La farsa está dispuesta. Porque hay tal rasgamiento de vestiduras que causa espanto tanto rey desnudo. Y porque la voz de Ábalos está más ronca que nunca. No es que se crezca en el castigo, es que no tiene otra si todo lo que le queda es alborotar un poco más el gallinero, herir a sus pasadas fidelidades y abotonarse con fuerza el abrigo del aforamiento. Lo que queda es una responsabilidad moral de perfiles tan equívocos como la niebla. Es inútil seguir. El ensañamiento no merece la pena.
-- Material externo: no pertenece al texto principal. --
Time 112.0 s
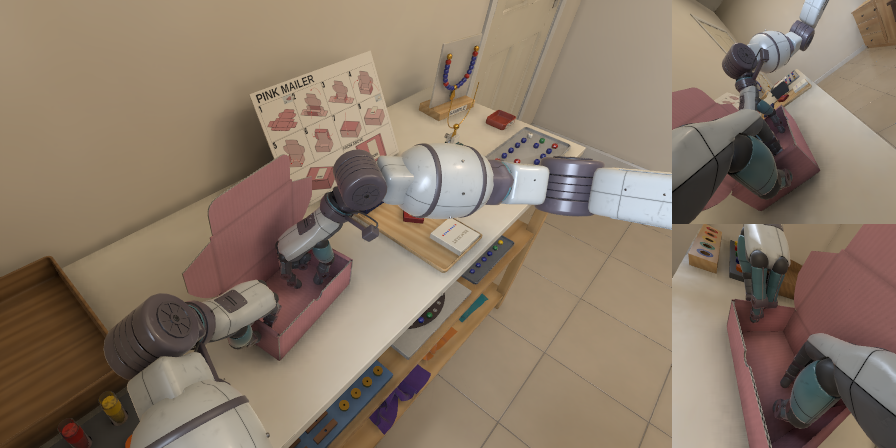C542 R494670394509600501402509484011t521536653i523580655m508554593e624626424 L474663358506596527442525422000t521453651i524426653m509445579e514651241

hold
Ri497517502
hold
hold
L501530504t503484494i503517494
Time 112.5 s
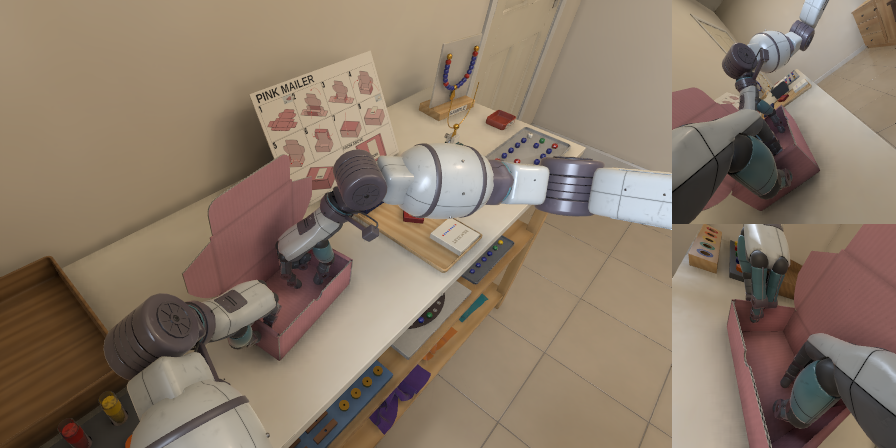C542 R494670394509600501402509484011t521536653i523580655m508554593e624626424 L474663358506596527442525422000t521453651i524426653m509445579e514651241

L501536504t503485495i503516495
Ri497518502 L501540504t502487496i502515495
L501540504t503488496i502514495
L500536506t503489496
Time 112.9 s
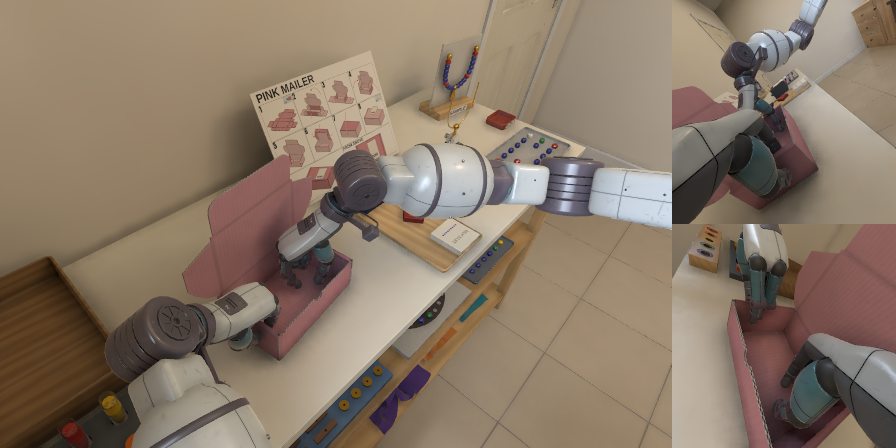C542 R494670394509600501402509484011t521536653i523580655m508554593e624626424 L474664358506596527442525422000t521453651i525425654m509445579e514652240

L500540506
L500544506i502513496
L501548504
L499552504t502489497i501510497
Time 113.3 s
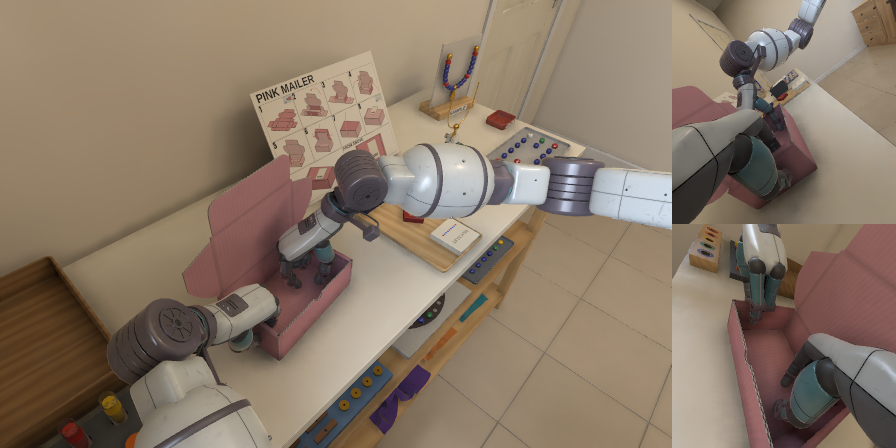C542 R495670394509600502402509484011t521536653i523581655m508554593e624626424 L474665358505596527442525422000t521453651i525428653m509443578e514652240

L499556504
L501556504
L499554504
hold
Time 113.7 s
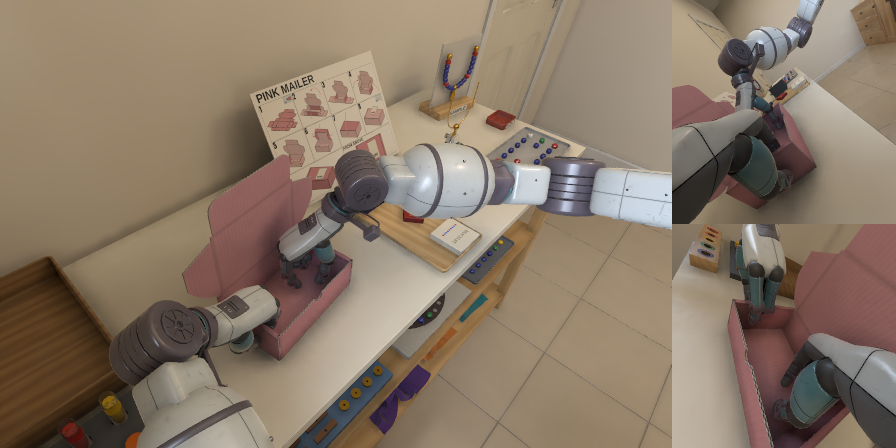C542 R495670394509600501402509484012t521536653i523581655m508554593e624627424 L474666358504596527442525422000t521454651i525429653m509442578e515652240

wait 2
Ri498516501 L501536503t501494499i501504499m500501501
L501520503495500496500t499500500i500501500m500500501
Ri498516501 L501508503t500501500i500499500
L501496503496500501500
Sí una reflexión final. Para la que recomiendo otro libro: “Cómo mueren las democracias”, en el que sus autores, Levitsky y Ziblatt, insisten en que las democracias van decayendo cuando no se cumplen los mandatos constitucionales o dejan de funcionar las instituciones. Pero advierten que no todo puede preverse normativamente: hace falta la firme adhesión ciudadana, empezando por partidos y líderes y medios de comunicación, a los valores que configuran la democracia; así como consensos colectivos sobre ellos, de tal manera que ni se abuse partidariamente ni se disculpe a los propios lo que ofende en los otros. Los autores asimilan eso a lo que denominamos “quitamiedos”, que impiden que te salgas de la carretera si falla la mecánica o los frenos de los procesos políticos habituales. Menos, pues, rasgar vestiduras y más fabricar acuerdos sobre normas y prácticas de buen gobierno, que hay mucho por hacer ahí, incluyendo el funcionamiento interno de los partidos. Gritar mucho cuando el corrupto es el de enfrente o el “mío” caído en desgracia, de poco sirve. Si no lo conseguimos, que San Dositeo nos asista. San Dositeo, que murió de una enfermedad pulmonar, asistido por otro inocente santo gazatí: el Abad Barsanufio. Pero esa es otra historia.